Inception of Artificial Intelligence in Searching and Sorting:
The solution to the problem of Intelligent Information Retrieval is to integrate different Artificial Intelligence (AI) technologies, namely scheduling, planning, text processing, information extraction and interpretation into a single information gathering agent, which we christen as Intelligent Information Retriever (IIR). IIR locates, retrieves and processes information to support a human decision process. During thinking, we human adopt a top-down and a down-top structured analysis. Before discussing how this can be implemented through AI, first let's have a glimpse at how human is able to do this. For this, we create a scenario in which a person wants to buy a book that is not available at the local book stores. The person now has two options: Order the book from the publisher and second option is to go to a nearby town and have the book from there, provided that the person has the information that the book is available at the book stores of that city. To complicate the situation, further assume that the book is by a foreign publisher and that publisher has no branch in the country of the person, so ordering a book from the publisher will result in a time consuming process. Let us further assume that the overhead expenses involved in visiting the neighboring town is more than the actual cost of the book. Now the person will subconsciously list all the parameters in his mind that may affect the decision of buying the book. The typical, probably minimum list of questions that will come in his mind are:
1. Whether the book really worth buying?
2. Whether the book is required urgently?
3. Is there any alternative to that book ?
4. Do I have enough money to buy that book?

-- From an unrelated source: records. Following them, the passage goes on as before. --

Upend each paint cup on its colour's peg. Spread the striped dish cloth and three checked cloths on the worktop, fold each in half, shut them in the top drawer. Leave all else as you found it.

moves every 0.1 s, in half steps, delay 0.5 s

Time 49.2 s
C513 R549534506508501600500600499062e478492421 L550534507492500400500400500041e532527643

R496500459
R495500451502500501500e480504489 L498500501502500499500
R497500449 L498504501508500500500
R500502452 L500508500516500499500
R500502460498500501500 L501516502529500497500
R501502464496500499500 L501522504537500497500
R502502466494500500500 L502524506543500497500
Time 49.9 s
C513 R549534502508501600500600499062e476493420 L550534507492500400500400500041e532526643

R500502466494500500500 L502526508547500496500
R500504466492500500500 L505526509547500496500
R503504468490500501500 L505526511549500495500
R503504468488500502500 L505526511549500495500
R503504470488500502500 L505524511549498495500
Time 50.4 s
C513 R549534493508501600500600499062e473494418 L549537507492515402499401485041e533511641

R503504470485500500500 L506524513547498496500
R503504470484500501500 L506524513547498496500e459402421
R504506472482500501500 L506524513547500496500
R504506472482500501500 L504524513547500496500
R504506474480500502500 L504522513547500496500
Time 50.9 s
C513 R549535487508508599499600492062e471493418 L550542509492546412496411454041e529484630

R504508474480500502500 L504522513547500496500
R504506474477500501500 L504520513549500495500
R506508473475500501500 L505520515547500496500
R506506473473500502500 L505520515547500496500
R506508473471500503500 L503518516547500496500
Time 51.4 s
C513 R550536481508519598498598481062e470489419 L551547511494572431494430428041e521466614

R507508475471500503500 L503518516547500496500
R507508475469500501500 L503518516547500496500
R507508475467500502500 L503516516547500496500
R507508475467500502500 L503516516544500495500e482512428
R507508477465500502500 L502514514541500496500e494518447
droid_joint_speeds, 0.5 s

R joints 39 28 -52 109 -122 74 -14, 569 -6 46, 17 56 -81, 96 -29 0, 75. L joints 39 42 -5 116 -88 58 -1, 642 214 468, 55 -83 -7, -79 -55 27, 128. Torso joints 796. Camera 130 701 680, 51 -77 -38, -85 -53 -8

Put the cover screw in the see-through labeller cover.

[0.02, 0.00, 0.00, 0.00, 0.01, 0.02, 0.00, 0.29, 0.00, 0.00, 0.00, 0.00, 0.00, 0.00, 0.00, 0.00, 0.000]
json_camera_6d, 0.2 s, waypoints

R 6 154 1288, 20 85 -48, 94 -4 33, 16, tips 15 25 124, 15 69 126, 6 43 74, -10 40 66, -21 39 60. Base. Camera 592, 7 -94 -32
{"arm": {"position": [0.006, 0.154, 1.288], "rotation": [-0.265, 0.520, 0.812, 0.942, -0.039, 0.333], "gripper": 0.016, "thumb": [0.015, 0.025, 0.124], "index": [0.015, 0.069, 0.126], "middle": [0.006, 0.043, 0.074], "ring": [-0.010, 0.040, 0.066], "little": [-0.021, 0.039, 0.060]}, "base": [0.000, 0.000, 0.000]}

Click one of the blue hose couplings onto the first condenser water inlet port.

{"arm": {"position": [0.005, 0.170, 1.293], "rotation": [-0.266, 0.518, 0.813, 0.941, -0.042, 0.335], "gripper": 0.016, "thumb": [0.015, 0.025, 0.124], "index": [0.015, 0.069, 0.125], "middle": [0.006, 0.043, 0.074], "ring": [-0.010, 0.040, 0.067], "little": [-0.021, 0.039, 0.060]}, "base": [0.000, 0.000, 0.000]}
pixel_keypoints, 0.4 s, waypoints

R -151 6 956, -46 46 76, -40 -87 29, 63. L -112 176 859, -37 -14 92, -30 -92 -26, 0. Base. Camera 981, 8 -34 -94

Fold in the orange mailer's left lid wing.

5. Do I have enough money to bear the overhead expenses involved in visiting neighboring town/city?
6. How will I get to the neighboring city / How will I order the book from the publisher?
So, in any such decision making, humans make use of following : Interpretation [derived from pt. 1 and 2 above], Comparison [pt. 3], Monetary Factors [pt. 4 & 5] and finally, planning and scheduling [pt.6]. OUR AIM IS TO INCORPORATE ABOVE DECISION MAKING CONSTRUCTS IN SEARCHING MAKING PROPER USE OF AI. We will be implementing all this through a new information-gathering agent, that we have already christened as Intelligent Information Retriever (IIR).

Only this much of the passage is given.